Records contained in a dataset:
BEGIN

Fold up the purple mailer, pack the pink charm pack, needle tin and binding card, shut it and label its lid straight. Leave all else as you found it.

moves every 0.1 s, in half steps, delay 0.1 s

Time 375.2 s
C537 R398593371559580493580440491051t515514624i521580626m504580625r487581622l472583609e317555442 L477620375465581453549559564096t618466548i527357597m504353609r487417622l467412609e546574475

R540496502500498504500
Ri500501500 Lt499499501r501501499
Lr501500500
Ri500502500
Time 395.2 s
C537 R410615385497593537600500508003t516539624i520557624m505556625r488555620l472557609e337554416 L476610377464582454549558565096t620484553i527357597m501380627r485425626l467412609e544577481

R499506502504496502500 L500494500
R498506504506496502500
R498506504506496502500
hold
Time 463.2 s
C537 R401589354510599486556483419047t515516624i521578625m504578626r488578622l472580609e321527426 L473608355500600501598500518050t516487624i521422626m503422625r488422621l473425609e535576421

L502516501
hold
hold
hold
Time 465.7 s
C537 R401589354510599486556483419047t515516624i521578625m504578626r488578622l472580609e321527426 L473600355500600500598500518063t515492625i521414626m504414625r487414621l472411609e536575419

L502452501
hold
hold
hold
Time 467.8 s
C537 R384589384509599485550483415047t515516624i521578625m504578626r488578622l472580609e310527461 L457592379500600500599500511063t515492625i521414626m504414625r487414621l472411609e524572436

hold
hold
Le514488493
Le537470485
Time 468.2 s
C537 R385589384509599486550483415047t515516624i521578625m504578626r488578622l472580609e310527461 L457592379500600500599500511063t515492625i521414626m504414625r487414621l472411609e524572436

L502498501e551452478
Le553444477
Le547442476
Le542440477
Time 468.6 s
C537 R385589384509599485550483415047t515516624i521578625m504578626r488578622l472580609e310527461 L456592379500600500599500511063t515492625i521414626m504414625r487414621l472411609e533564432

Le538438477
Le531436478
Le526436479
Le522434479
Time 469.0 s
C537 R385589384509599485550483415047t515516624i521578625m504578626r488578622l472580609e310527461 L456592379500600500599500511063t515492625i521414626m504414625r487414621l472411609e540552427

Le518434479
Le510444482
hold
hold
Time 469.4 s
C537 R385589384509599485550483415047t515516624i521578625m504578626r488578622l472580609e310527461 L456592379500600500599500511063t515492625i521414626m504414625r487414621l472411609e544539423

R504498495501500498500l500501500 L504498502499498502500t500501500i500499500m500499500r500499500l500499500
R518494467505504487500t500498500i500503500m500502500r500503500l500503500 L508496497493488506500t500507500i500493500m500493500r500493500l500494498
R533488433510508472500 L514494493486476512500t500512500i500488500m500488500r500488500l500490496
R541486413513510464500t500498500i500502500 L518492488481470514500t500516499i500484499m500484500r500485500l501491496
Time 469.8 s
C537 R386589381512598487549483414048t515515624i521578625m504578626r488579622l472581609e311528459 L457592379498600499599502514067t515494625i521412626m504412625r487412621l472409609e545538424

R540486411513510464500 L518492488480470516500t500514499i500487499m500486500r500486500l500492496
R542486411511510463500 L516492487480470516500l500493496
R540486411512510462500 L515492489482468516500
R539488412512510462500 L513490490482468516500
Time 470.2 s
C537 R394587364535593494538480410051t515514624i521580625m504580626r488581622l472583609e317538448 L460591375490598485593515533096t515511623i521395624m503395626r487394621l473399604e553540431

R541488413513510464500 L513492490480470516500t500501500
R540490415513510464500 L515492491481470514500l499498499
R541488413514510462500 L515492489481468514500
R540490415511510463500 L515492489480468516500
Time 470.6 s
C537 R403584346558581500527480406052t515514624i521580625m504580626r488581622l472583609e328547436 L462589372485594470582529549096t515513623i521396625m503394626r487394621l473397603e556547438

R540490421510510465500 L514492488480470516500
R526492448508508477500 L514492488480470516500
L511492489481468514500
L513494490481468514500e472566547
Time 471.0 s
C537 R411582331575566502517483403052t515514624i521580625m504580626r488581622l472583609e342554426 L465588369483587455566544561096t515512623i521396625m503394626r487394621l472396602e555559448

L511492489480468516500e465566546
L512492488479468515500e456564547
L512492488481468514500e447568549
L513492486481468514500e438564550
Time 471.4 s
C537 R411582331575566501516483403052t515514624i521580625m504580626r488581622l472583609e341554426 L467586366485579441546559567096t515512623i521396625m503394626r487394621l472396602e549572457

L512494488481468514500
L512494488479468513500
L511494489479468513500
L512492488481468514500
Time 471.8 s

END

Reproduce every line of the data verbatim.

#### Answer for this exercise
Fold up the purple mailer, pack the pink charm pack, needle tin and binding card, shut it and label its lid straight. Leave all else as you found it.

moves every 0.1 s, in half steps, delay 0.1 s

Time 375.2 s
C537 R398593371559580493580440491051t515514624i521580626m504580625r487581622l472583609e317555442 L477620375465581453549559564096t618466548i527357597m504353609r487417622l467412609e546574475

R540496502500498504500
Ri500501500 Lt499499501r501501499
Lr501500500
Ri500502500
Time 395.2 s
C537 R410615385497593537600500508003t516539624i520557624m505556625r488555620l472557609e337554416 L476610377464582454549558565096t620484553i527357597m501380627r485425626l467412609e544577481

R499506502504496502500 L500494500
R498506504506496502500
R498506504506496502500
hold
Time 463.2 s
C537 R401589354510599486556483419047t515516624i521578625m504578626r488578622l472580609e321527426 L473608355500600501598500518050t516487624i521422626m503422625r488422621l473425609e535576421

L502516501
hold
hold
hold
Time 465.7 s
C537 R401589354510599486556483419047t515516624i521578625m504578626r488578622l472580609e321527426 L473600355500600500598500518063t515492625i521414626m504414625r487414621l472411609e536575419

L502452501
hold
hold
hold
Time 467.8 s
C537 R384589384509599485550483415047t515516624i521578625m504578626r488578622l472580609e310527461 L457592379500600500599500511063t515492625i521414626m504414625r487414621l472411609e524572436

hold
hold
Le514488493
Le537470485
Time 468.2 s
C537 R385589384509599486550483415047t515516624i521578625m504578626r488578622l472580609e310527461 L457592379500600500599500511063t515492625i521414626m504414625r487414621l472411609e524572436

L502498501e551452478
Le553444477
Le547442476
Le542440477
Time 468.6 s
C537 R385589384509599485550483415047t515516624i521578625m504578626r488578622l472580609e310527461 L456592379500600500599500511063t515492625i521414626m504414625r487414621l472411609e533564432

Le538438477
Le531436478
Le526436479
Le522434479
Time 469.0 s
C537 R385589384509599485550483415047t515516624i521578625m504578626r488578622l472580609e310527461 L456592379500600500599500511063t515492625i521414626m504414625r487414621l472411609e540552427

Le518434479
Le510444482
hold
hold
Time 469.4 s
C537 R385589384509599485550483415047t515516624i521578625m504578626r488578622l472580609e310527461 L456592379500600500599500511063t515492625i521414626m504414625r487414621l472411609e544539423

R504498495501500498500l500501500 L504498502499498502500t500501500i500499500m500499500r500499500l500499500
R518494467505504487500t500498500i500503500m500502500r500503500l500503500 L508496497493488506500t500507500i500493500m500493500r500493500l500494498
R533488433510508472500 L514494493486476512500t500512500i500488500m500488500r500488500l500490496
R541486413513510464500t500498500i500502500 L518492488481470514500t500516499i500484499m500484500r500485500l501491496
Time 469.8 s
C537 R386589381512598487549483414048t515515624i521578625m504578626r488579622l472581609e311528459 L457592379498600499599502514067t515494625i521412626m504412625r487412621l472409609e545538424

R540486411513510464500 L518492488480470516500t500514499i500487499m500486500r500486500l500492496
R542486411511510463500 L516492487480470516500l500493496
R540486411512510462500 L515492489482468516500
R539488412512510462500 L513490490482468516500
Time 470.2 s
C537 R394587364535593494538480410051t515514624i521580625m504580626r488581622l472583609e317538448 L460591375490598485593515533096t515511623i521395624m503395626r487394621l473399604e553540431

R541488413513510464500 L513492490480470516500t500501500
R540490415513510464500 L515492491481470514500l499498499
R541488413514510462500 L515492489481468514500
R540490415511510463500 L515492489480468516500
Time 470.6 s
C537 R403584346558581500527480406052t515514624i521580625m504580626r488581622l472583609e328547436 L462589372485594470582529549096t515513623i521396625m503394626r487394621l473397603e556547438

R540490421510510465500 L514492488480470516500
R526492448508508477500 L514492488480470516500
L511492489481468514500
L513494490481468514500e472566547
Time 471.0 s
C537 R411582331575566502517483403052t515514624i521580625m504580626r488581622l472583609e342554426 L465588369483587455566544561096t515512623i521396625m503394626r487394621l472396602e555559448

L511492489480468516500e465566546
L512492488479468515500e456564547
L512492488481468514500e447568549
L513492486481468514500e438564550
Time 471.4 s
C537 R411582331575566501516483403052t515514624i521580625m504580626r488581622l472583609e341554426 L467586366485579441546559567096t515512623i521396625m503394626r487394621l472396602e549572457

L512494488481468514500
L512494488479468513500
L511494489479468513500
L512492488481468514500
Time 471.8 s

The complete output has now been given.